After several years of declining aliyah (immigration to Israel) from France, the Jewish Agency for Israel has seen a 30 to 40 percent rise in inquiries this fall, according to Dov Puder, the director of its French office.

“It is too early to know how many immigrants we will have for the year 2001, but usually the fall is a down time for applications, and March and April are the busiest months,” Puder explained. “This is why this year is remarkable.”

According to the French publication Alyah Magazine, the Jewish Agency’s French desk could expect between 2,000 and 3,000 olim every year through the late 1990s. That number fell to 1,950 in 1998 and 1,515 the following year.

Figures for 2000 are unavailable, but Puder claims there was an additional decline.

As of today, 1,150 French Jews have emigrated to Israel in 2001. The recent increase in inquiries will not make a statistical impact until next year.

Regardless of the numbers, the typical profile of the applicant has changed very little, Puder said. French aliyah candidates tend to be very religious, and predominantly families with children.

Yet Puder did note a change in the reasons people came to his office.

“They are motivated by the situation in France as much as the situation in Israel,” he said, “but they are more concerned than in the past with the situation in France.”

Puder was hesitant to call the new candidates “worried” by the recent anti-Semitism, suggesting merely that they are “bothered” by it.

Moreover, he claimed that many of those interviewed recently emphasized their children’s education as a reason for moving to Israel.

The increase in potential emigrants coincides with a recent rise in anti-Semitic incidents in the Paris region and Marseilles.

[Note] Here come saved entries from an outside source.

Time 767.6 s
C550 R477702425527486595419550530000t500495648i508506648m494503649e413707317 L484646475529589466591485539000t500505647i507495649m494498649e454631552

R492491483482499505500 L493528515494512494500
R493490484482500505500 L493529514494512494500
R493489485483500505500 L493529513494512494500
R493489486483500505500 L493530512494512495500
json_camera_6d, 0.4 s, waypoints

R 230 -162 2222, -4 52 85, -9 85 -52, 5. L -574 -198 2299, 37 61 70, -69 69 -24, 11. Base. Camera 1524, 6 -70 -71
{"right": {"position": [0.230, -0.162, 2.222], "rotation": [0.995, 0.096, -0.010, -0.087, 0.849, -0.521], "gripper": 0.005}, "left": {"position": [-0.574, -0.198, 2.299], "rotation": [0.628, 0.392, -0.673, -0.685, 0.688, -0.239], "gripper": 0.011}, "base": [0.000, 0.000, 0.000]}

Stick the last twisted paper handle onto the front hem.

As of Nov. 15, French police had recorded 26 violent acts and 115 incidents of intimidation against Jews in 2001, according to the Ministry of the Interior. CRIF, the umbrella organization of secular Jewish groups throughout France, claims the number is even higher.

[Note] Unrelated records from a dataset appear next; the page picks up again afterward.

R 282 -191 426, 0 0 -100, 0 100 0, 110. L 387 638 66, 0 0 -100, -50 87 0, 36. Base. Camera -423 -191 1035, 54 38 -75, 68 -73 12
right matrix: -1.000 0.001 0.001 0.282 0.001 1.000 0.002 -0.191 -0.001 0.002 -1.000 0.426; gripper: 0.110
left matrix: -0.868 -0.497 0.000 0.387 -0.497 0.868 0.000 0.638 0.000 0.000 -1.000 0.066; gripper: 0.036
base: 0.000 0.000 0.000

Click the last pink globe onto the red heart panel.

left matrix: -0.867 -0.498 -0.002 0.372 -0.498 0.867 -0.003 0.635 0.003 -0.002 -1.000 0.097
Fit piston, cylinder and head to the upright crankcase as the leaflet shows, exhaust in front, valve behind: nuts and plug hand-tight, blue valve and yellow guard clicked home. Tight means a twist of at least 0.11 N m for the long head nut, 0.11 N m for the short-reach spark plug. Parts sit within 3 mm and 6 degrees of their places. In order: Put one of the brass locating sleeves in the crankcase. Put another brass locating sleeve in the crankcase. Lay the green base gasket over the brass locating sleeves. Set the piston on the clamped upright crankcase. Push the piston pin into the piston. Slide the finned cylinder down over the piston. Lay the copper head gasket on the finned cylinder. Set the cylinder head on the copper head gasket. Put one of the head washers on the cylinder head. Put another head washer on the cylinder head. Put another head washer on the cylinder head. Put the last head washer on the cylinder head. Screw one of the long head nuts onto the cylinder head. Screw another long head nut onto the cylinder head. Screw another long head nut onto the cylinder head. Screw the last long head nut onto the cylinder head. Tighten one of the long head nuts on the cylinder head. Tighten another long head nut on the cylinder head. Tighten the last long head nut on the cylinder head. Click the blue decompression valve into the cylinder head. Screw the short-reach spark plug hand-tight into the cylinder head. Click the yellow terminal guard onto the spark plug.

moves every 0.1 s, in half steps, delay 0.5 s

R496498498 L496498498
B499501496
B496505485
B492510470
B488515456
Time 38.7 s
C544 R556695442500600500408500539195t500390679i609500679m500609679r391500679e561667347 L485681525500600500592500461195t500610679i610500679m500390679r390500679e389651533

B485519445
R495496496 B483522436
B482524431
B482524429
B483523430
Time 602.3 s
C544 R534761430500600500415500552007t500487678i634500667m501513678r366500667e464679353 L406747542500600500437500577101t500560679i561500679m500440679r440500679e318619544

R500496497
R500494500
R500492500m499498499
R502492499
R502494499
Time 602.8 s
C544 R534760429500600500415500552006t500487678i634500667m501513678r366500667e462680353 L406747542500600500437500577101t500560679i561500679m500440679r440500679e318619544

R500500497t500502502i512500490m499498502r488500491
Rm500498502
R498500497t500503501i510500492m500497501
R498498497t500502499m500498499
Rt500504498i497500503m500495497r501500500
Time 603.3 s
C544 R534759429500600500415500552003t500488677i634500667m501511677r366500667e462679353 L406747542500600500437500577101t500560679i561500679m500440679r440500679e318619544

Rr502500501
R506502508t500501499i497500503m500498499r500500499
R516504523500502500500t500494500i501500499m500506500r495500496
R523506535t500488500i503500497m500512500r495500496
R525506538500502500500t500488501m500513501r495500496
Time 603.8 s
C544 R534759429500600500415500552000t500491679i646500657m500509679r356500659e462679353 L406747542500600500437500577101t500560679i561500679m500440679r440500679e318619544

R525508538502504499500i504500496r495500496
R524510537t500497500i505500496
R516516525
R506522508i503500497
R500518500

The issue of anti-Semitism recently has become headline news in the French media, but many Jewish leaders feel the Socialist-led government has yet to take meaningful action.

Speaking at the annual CRIF dinner at the beginning of December, Prime Minister Lionel Jospin assured Jewish notables of “the determination of the government to fight against all forms of anti-Semitism.”

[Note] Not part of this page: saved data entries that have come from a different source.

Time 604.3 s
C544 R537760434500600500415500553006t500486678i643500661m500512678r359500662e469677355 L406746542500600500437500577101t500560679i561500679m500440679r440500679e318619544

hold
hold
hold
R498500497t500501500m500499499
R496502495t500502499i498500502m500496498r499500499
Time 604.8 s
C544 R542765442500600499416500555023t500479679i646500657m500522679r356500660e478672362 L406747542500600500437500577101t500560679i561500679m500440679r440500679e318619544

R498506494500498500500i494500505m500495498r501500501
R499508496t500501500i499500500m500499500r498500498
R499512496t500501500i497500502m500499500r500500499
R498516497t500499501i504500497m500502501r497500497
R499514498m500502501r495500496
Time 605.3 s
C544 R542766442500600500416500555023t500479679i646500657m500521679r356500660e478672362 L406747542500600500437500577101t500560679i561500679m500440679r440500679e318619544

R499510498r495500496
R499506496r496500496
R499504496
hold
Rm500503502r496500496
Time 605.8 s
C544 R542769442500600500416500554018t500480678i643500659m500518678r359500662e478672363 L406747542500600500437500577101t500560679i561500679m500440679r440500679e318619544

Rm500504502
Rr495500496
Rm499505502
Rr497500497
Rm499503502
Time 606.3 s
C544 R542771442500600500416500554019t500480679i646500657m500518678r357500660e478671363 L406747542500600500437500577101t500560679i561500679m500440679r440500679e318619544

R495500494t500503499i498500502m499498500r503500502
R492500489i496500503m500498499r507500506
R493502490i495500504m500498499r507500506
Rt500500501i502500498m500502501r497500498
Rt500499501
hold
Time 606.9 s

Yet many in the community have grown disheartened that Interior Minister Daniel Vaillant — the man most responsible for national law enforcement policy — has continuously disputed the seriousness of the threats French Jews face on a daily basis.

Vaillant long has claimed that most anti-Semitic violence is carried out by Muslim youths from low-income neighborhoods, which few dispute. But Jewish leaders increasingly are concerned about the consequences of the anti-Semitic aggression.

Enrollment in Jewish schools has climbed over the past few years, a phenomenon that speaks to growing tensions between Muslim and Jewish youths. However, many middle-class Jewish families who share their neighborhoods with Maghrebins — Muslims of North African descent — are unable to afford the rising cost of private education.